Orlando Gutierrez-Boronat, such a pleasure to have you on American Thought Leaders.

Orlando Gutierrez-Boronat:

Thank you, likewise.

Mr. Jekielek:

So, tell me about what’s happening in Cuba right now.

Mr. Gutierrez-Boronat:

The big news in Cuba is that there is a sustained citizen uprising against the tyrannical regime, the totalitarian regime which Cuba is suffering from. Since July 11th, 2021, thousands of Cubans have gone out to publicly protest against the regime, especially young artists, women, youth, all demanding change, and demanding the end of communism.

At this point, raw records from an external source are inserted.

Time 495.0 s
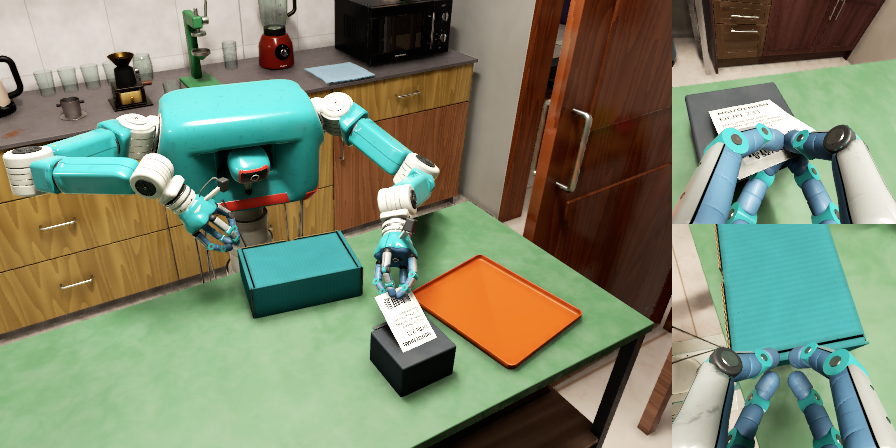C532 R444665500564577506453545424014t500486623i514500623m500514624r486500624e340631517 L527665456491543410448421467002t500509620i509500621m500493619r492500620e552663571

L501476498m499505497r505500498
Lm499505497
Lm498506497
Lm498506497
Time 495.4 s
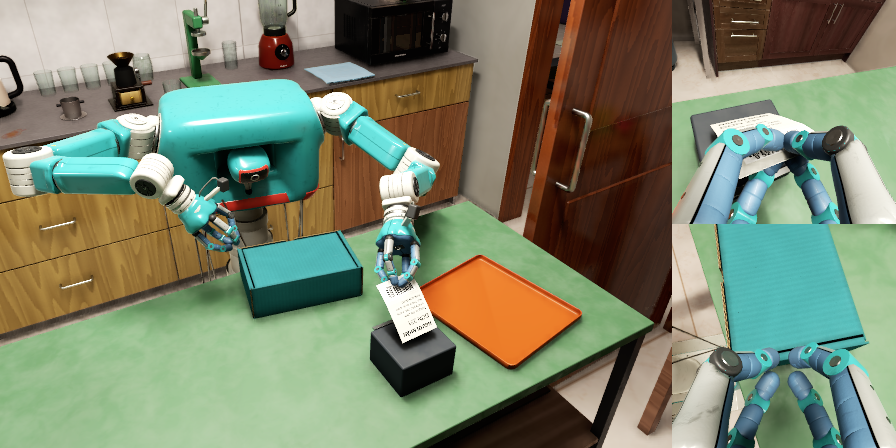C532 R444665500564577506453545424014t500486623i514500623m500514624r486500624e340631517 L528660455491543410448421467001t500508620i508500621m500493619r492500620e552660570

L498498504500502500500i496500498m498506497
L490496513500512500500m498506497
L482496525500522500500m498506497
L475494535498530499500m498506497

They’re fighting for their life and they’re fighting for their freedom. And it’s there, the videos are there, the political prisoners are there. Hundreds of people have been arrested and imprisoned. Cuba has 122 women who are political prisoners. It’s the country in the world with the greatest number of political prisoners per capita, and there’s a deep desire to change the regime.

Mr. Jekielek:

Why so many women?

Mr. Gutierrez-Boronat:

You can look at Cuban birth rates after communism took over, when you look at the level of exodus, over 200,000 Cubans have arrived in the U.S. since January of 2022. When you look at the collapse of infrastructure, at that collapse of the economy, they’re killing that nation state and they’re killing the Cuban nation. Women perceive this in a very intuitive and profound way. They know that their children, their families, and their communities are being wiped out. They’ve taken the lead in trying to save the country by organizing communities for civic resistance against the regime.

Mr. Jekielek:

You don’t seem to hear a lot about this these days. There were these large protests over a year ago now. That did get some general coverage, but a lot of people today could be forgiven for not realizing that there’s even anything going on.

Mr. Gutierrez-Boronat:

There’s been large protests taking place even after last year against the regime. This summer was full of protests throughout Cuba. But there seems to be a literal blackout on what’s going on in Cuba with the citizen defiance of the regime.

Mr. Jekielek:

Any thoughts on why that is?

Mr. Gutierrez-Boronat:

One of the main reasons is that Cuba is iconic to the Left. Cuba is supposed to be the model of the successful socialist revolution, and it’s not that at all. It’s a highly-repressive regime that has downgraded the lives of Cubans, that has destroyed living standards in that country, and that has created a crisis for the Cuban population. But that regime has a very good propaganda machine in its favor, and it’s not just entirely Cuban, it’s also international.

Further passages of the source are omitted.